FINDINGS AND REASONS
The procedures on appeal are contained in s 328 of the 1998 Act. The appeal is to be by way of review of the original medical assessment but the review is limited to the grounds of appeal on which the appeal is made.
In Campbelltown City Council v Vegan [2006] NSWCA 284 the Court of Appeal held that the Appeal Panel is obliged to give reasons. Where there are disputes of fact it may be necessary to refer to evidence or other material on which findings are based, but the extent to which this is necessary will vary from case to case. Where more than one conclusion is open, it will be necessary to explain why one conclusion is preferred. On the other hand, the reasons need not be extensive or provide a detailed explanation of the criteria applied by the medical professionals in reaching a professional judgement.
Mr Matthews’ sole ground of appeal was the finding of 0% impairment with respect to the lumbar spine.
THE MAC
The Medical Assessor took a consistent history of the accident. He described Mr Matthews’ present symptoms at [4] of the MAC:
“Present symptoms: Mr Matthews describes ‘nerves on fire’ in the thoracic region of his spine where he says his muscles regularly tighten and spasm. The pain radiates from his mid back up into his neck associated with headaches. The pain also extends into his lower back. He reports intermittent discomfort in the front of his thigh. He has a standing and
sitting endurance of 10-15 minutes. He reports disturbed sleep due to pain in his back.”
(Emphasis added).
He found Mr Matthews to be consistent in his presentation. The Medical Assessor made the following findings, relevantly, on examination at [5]:
“Rotation of the spine is to 90° to the left and right. Lateral flexion is to the mid calves. A symmetrical movement of muscle guarding was observed.”
At [10b] the Medical Assessor explained his calculations as to the lumbar spine. He said:
“For the lumbar spine, assessment according to AMA-5, page 384, Table 15-3, I assess DRE Lumbar Category I (0% whole person impairment). This is on the basis of there being no significant clinical findings, particularly observed muscle guarding or spasm, or documentable neurological impairment.”
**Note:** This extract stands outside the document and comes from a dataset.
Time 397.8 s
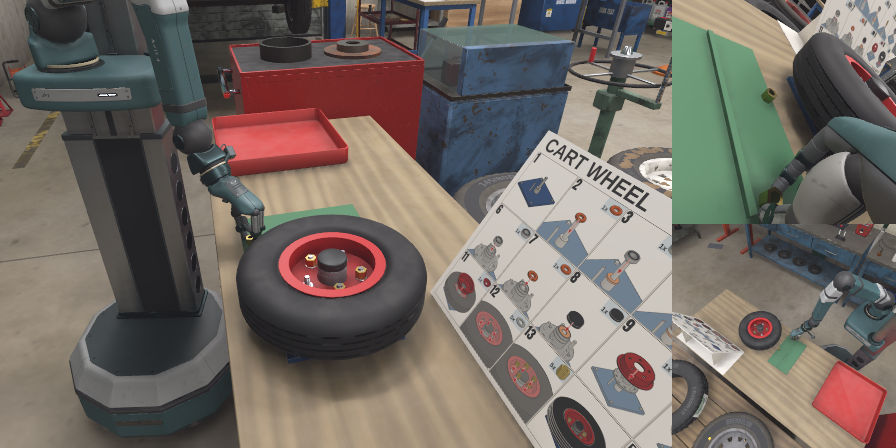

The Medical Assessor made some brief comments regarding the other medical opinions submitted by the parties. At [10c] he said relevantly:
“With respect to the report by Dr Hyde Page dated 25/03/2022, I am in agreement with the assessment of the thoracic spine as DRE Category II. I am not in agreement with his assessment of the lumbar spine as DRE Category II, given that I observed no restriction of lumbar movements or muscle spasm. The pathological findings he refers to are incidental findings unrelated to injury.
…
With respect to the report by Dr Kleinman dated 20/07/2022, again I agree with the assessment of 5% whole person impairment for the thoracic spine, but disagree with the assessment of 5% whole person impairment for the lumbar spine…”
SUBMISSIONS
Mr Matthews submitted that the Medical Assessor had neither considered all of the medical evidence nor adequately explained “the basis for disagreeing with the opinions of Dr Hyde-Page and Dr Kleinman”. In that regard reference was made to Lederer v Insurance Australia Limited t/as NRMA Insurance,[1] a decision made pursuant to the Motor Accidents Compensation Act 1999.
[1] [2022] NSWSC 322.
It was submitted that the Medical Assessor had failed to consider all of the evidence specifically “the treating professionals including GP and physiotherapist and clinical notes”. These evidenced a history of radiculopathy, it was claimed, and the Medical Assessor erred in finding there was no radiculopathy.
Mr Matthews contrasted the findings by Dr Hyde-Page and Dr Kleinmann, who both found an entitlement to compensation for the lumbar spine, with that of the Medical Assessor, who found none. It was submitted that the Medical Assessor had fallen into error as he had not adequately explained why he differed. Mr Matthews cited portions of Lederer as authority for his submission.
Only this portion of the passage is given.